1. Introduction

Manipulating laser sources in micrometer and nanometer scale is significant because they are essential components in photonic integrated circuits [1,2]. Recently, the combination of surface plasmon polaritons (SPP) and dielectric waveguide (DW) to form the so-called hybrid plasmonic waveguide has been demonstrated successfully [3]. In this hybrid configuration, electromagnetic field is highly confined in the gap area which can propagate several hundred micrometers. Therefore, the hybrid SPP waveguide shows high confinement and low transmission loss, which points to a new approach to manipulating nanophotonic devices [3,4]. Based on this idea, a plasmonic laser at deep subwavelength scale has been reported [5], and research down this line has drawn considerable attention. Various dielectric-gap-metal structures such as nanowire [3], slab [6,7], ring-type [8], cylindrical core-shell [9] and dielectric-loaded [10] have been proposed and discussed.

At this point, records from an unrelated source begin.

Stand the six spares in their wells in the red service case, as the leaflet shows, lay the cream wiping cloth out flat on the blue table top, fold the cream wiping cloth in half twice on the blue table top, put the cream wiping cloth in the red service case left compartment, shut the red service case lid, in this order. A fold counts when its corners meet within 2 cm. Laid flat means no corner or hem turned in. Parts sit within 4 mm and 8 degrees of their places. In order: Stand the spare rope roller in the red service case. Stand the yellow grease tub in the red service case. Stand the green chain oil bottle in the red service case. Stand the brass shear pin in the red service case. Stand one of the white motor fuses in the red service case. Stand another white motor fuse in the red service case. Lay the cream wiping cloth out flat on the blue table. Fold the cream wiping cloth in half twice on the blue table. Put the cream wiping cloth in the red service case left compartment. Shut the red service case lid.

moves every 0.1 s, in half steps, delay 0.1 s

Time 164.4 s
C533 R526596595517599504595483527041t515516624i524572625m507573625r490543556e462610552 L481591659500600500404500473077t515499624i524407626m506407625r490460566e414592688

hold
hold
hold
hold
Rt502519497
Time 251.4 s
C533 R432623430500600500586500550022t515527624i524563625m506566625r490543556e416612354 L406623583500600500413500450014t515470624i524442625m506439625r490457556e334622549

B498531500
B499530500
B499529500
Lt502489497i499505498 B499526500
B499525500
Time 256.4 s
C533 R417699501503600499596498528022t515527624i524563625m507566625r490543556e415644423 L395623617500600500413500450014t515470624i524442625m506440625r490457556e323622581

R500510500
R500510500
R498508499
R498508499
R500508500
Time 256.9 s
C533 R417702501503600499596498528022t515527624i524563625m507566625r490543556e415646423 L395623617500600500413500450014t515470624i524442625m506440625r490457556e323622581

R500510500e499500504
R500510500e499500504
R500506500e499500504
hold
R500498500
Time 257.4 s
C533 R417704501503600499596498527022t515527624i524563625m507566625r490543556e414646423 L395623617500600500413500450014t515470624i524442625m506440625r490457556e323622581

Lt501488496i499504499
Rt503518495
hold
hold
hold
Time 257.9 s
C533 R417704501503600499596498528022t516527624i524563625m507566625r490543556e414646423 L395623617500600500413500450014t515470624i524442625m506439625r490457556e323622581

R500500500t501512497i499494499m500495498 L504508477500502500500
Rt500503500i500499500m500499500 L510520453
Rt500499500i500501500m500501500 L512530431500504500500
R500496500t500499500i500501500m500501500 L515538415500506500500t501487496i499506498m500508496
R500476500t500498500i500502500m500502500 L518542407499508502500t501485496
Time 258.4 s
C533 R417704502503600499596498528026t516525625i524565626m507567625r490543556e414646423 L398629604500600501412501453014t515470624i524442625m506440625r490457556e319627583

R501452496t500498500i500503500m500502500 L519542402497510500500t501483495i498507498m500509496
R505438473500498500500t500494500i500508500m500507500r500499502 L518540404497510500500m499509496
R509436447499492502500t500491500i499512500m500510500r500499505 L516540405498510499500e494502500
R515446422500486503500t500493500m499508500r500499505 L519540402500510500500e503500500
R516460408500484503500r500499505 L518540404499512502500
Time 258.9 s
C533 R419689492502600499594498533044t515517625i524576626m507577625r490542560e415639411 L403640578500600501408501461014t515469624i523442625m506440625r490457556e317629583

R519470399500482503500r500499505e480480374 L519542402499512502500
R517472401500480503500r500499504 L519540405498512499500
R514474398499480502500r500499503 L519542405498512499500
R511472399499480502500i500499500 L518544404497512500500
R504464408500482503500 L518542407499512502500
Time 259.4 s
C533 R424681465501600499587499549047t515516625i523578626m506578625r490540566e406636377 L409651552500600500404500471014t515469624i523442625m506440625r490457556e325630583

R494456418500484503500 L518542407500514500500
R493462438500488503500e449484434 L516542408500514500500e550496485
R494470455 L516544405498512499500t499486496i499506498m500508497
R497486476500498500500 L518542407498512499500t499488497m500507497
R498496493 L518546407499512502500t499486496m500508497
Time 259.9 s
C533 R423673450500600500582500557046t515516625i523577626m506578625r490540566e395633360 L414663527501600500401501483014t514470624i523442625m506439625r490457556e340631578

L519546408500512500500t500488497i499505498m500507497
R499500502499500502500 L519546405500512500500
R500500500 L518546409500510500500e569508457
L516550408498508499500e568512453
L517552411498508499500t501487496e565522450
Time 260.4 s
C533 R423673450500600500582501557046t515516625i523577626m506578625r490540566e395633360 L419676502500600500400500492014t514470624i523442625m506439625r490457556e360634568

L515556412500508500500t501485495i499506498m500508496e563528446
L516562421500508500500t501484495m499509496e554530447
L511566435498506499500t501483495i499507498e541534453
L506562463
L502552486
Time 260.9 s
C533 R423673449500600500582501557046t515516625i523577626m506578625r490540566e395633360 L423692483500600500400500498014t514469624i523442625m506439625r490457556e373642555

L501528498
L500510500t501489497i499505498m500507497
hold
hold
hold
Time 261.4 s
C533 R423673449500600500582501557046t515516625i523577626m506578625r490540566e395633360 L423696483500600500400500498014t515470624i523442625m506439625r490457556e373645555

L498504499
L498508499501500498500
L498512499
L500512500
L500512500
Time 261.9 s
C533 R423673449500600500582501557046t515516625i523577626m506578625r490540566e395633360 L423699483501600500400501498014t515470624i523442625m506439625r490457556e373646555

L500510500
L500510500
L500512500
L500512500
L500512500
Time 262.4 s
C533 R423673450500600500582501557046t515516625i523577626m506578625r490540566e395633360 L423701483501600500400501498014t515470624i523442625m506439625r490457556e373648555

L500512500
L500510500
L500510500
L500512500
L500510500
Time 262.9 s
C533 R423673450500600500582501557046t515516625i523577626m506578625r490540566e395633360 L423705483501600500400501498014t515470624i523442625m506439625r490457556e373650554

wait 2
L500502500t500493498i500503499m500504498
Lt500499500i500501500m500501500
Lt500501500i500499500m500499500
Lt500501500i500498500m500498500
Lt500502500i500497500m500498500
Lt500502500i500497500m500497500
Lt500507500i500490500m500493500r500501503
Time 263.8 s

However, it is found that for all the reported models, the gap width (h) between SPP and DW should be in nanoscale [3,6–10]. For instance, when the gap is larger than 100 nm, the interaction between the two modes is rather weak, especially for the nanowire with large diameter [3]. This limitation unavoidably imposes critical influence on the hybrid mode quality, especially when the nanowire has structure imperfection such as surface roughness and shape non-uniformities [11]. Consequently, a new scheme which is flexible and less sensitive to both the gap and the diameter is desirable.

In this work, we propose and numerically analyze an alternative model which shows attractive advantages over the traditional ones. The idea is based on a circular capillary tube (CCT) [12] in micrometer size. Simulation results show that the coupling in the proposed structure preserves for a wide-range of h. This approach boosts the feasibility of hybrid waveguide between SPP and DW in micro-scale, and therefore contributes to improve the quality and reliability of micro- and nanolasers.

2. Model and theory

The two structures discussed herein are schematically drawn in Fig. 1 . The traditional model is presented in Fig. 1(a), which consists of a 3 µm diameter silicon dioxide (SiO₂) microwire (refractive index n_o = 1.53 in the telecommunication wavelength λ = 1550 nm) [13] buried in a chemical stable polydimethylsiloxane polymer (PDMS) matrix with lower refractive index (n_p = 1.41) [8]. The wire is hold parallel above the silver surface with refractive index n_m = 0.145 + 13.26i by a gap h [14]. The same structure is applied to the proposed model except that the wire is replaced by the CCT. The outer diameter of the CCT is the same with the first case (3 µm), and the inner hole diameter is D, which is filled with air. As is well-known, the electromagnetic energy is confined in the region with high permittivity as shown in Fig. 1 [3,12]. It can be seen that the mode field distribution in the CTT is closer to the metal surface despite of the same h above the metal surface. It is therefore expected that the interaction between SPPs and DW should be stronger in the proposed structure.

 

Fig. 1 Schematic diagram of the hybrid waveguides. (a) The conventional and (b) the proposed structure.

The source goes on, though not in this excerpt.